The shortage of funding is forcing some schools to dip into their reserves to support essential things like additional pay for teachers navigating an increased workload and hours, purchasing sanitizing sprays and PPE, and buying technology to support students learning remotely.
A majority of Hoosier manufacturing companies surveyed this year said the effects of the pandemic on their business have been serious – but they expect to ride it out.
This year’s Indiana Manufacturing Survey shows how companies are adapting to survive through COVID-19, including more investment in automation.

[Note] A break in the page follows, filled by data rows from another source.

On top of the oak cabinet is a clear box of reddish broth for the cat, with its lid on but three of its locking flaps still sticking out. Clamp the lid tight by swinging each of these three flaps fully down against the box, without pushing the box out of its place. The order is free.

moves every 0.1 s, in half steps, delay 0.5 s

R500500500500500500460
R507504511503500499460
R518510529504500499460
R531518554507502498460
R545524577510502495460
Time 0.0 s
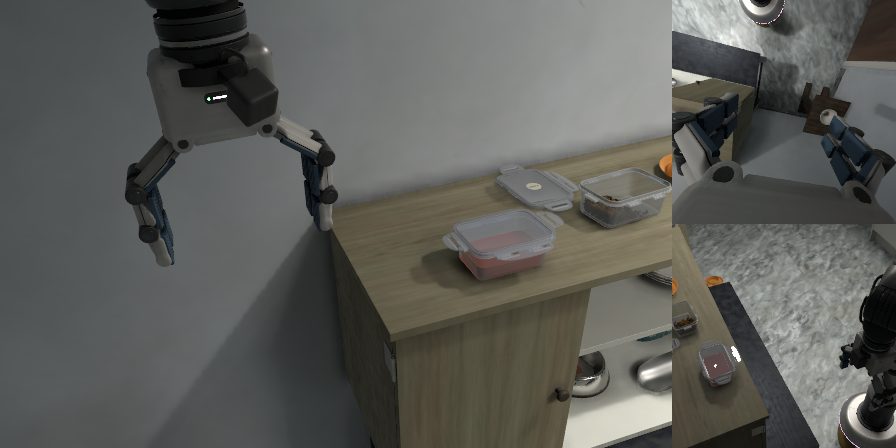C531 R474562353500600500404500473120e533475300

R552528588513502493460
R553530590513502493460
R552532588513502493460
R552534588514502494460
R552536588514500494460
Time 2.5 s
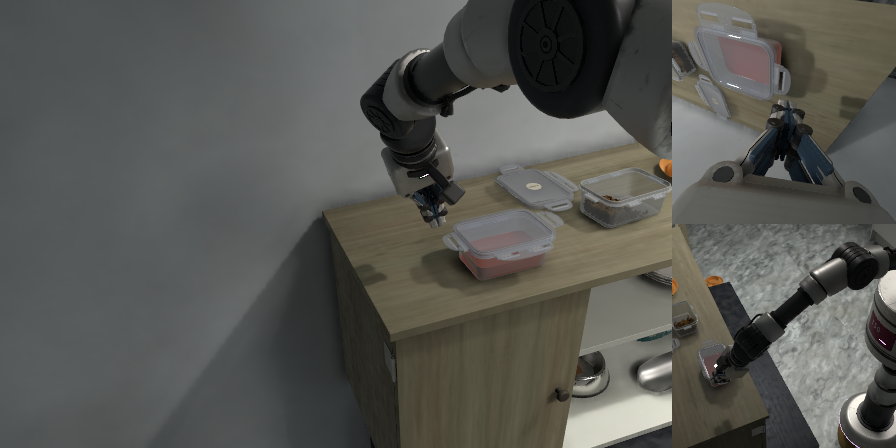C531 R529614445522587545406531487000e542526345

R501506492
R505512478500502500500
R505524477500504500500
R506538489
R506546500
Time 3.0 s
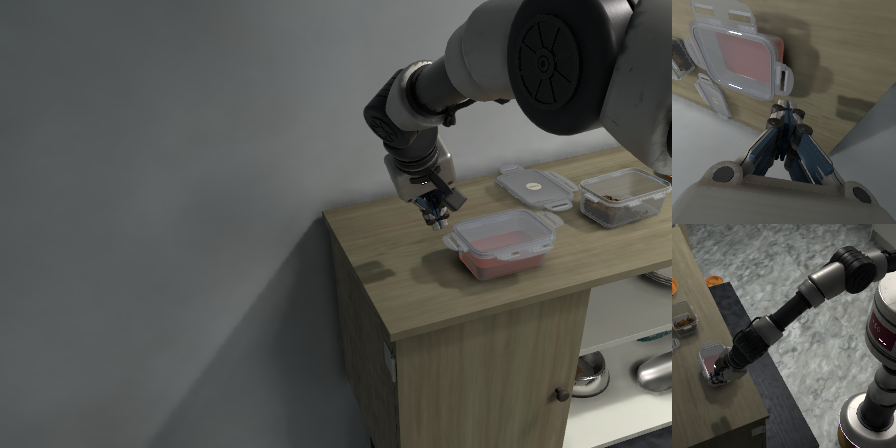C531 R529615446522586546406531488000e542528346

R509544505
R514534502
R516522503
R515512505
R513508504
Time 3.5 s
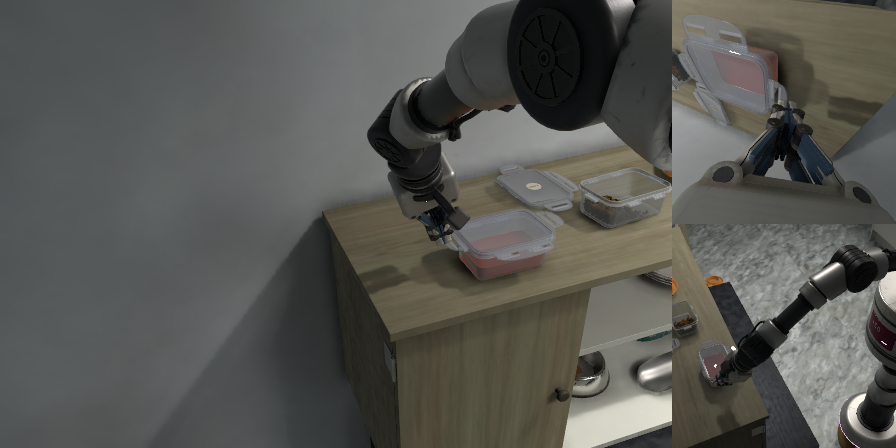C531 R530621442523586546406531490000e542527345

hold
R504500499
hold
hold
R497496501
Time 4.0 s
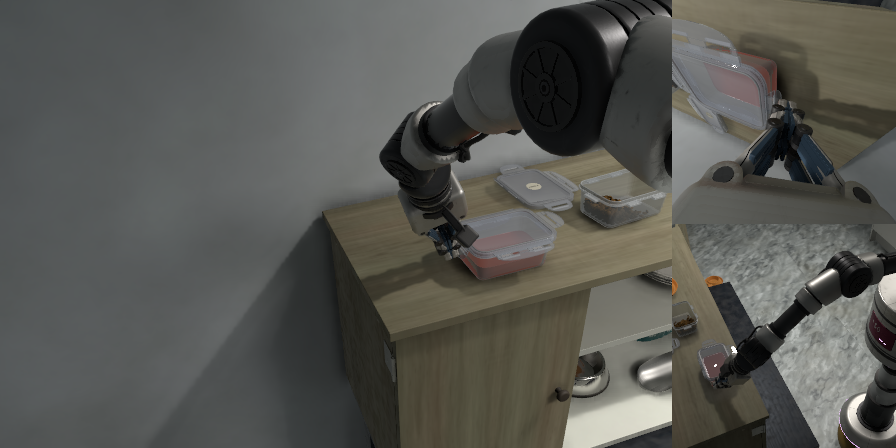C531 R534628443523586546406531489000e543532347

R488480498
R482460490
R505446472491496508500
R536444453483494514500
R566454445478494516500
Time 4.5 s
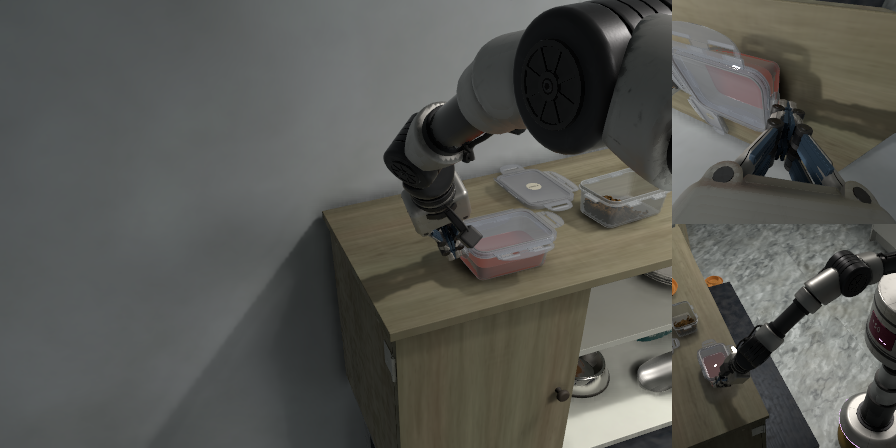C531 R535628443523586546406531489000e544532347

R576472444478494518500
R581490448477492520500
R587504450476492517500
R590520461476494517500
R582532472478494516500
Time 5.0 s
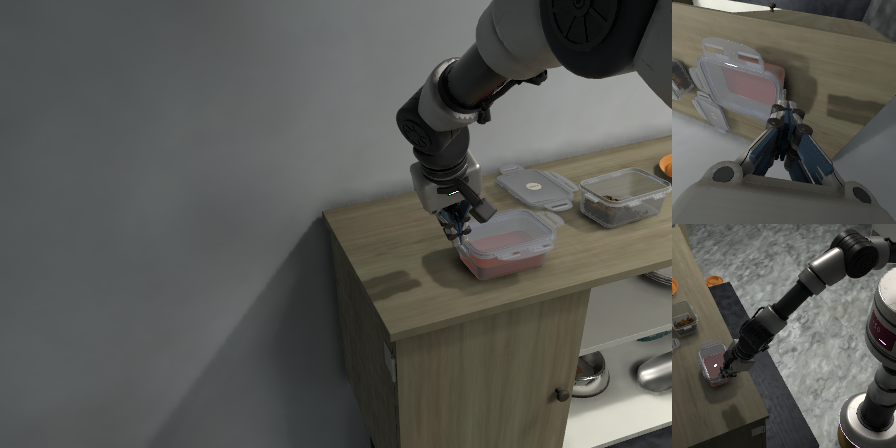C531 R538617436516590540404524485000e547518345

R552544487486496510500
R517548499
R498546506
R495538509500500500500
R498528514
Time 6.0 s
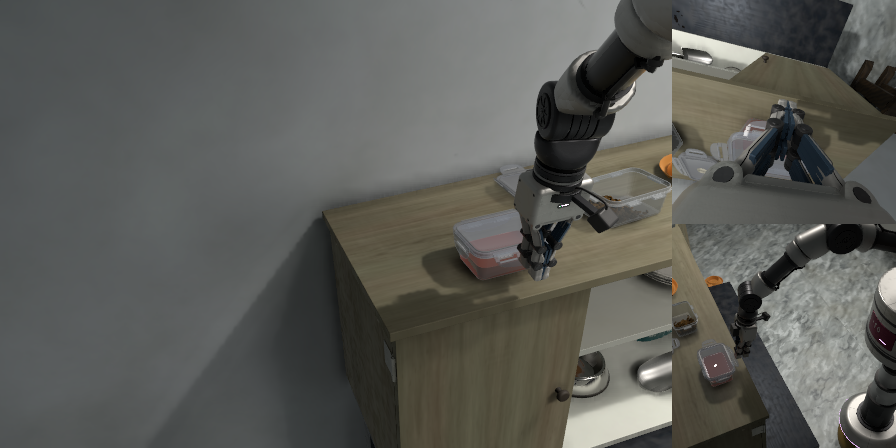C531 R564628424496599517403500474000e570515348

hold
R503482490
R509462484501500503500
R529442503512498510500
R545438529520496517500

The pandemic has highlighted top issues from past surveys including workforce shortages and automation.
Forty-four percent of respondents said the Paycheck Protection Program and other CARES Act federal aid helped their companies.
Katz, Sapper & Miller partner and survey co-author Jason Patch said businesses were able to keep people employed and on payroll with the federal loans, making it a win-win for workers and employers.
“Because if some of these companies were forced to let people go because they didn’t have the money, sometimes getting those people back as things ramped back up are very difficult,” said Patch.